PostPosted: Sep 8th, '13, 08:35
by tarazed
Dragging konsole by the title bar does not seem to work the way described. The whole window moves as a unit until it almost disappears off-screen, just as in GNOME, but sometimes changes size at the top corners, maybe once in ten tries. The ghost frame does appear on those occasions before button release as you said. Not all that useful for me anyway. The usual corner dragging behaviour works fine as I am sure it does for other native applications. My assessment of terminal is that as it is not native to KDE kwin overrides the default size (80x24) and although it seems to know what that is, reduces the window to some minimum size on initial placement and provides the grab handles for resizing. Using the panel icon to configure terminal by editing the Application tab results in the same behaviour. i.e. edit the command line to fix the size, for instance
Code: Select all
gnome-terminal --geometry 84x48

The same command in a konsole gives the same result; the specified initial size is overridden.
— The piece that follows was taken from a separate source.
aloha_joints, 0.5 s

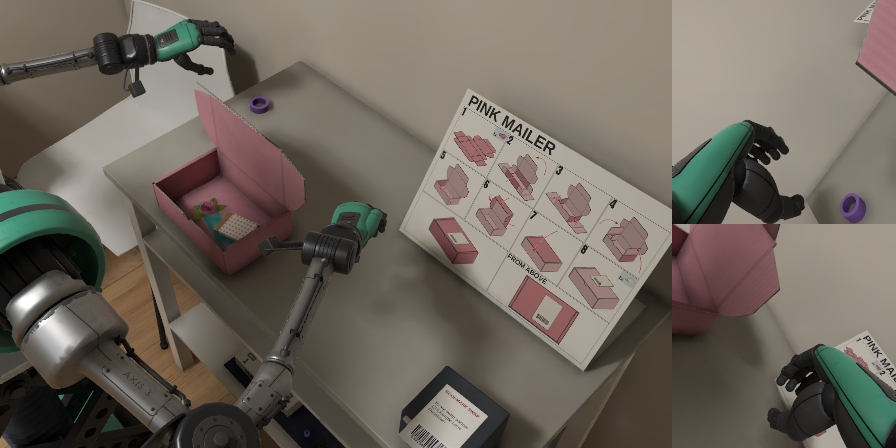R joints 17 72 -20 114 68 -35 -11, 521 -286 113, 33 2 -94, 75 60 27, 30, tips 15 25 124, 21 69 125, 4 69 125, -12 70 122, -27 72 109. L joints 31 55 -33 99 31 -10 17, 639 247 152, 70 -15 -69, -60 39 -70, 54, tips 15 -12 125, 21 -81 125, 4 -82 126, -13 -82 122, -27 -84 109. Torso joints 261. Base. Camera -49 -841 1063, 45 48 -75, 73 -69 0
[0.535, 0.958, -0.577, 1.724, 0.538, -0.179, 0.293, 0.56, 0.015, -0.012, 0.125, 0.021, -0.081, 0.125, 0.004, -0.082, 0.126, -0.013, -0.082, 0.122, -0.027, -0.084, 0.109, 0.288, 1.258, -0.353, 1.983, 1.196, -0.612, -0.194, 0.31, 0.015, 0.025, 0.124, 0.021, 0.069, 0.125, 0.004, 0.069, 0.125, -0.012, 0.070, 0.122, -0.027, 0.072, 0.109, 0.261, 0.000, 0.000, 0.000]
Of course, as konsole is available, why use terminal? If I did commit to KDE, konsole would definitely be preferable. It has the tab function for a start.

Disclaimer:
All this is a long way from the original subject and really deserves its own thread. Also, I hope that airing the difficulties I have been experiencing will help anybody else making the transition from GNOME Classic to KDE.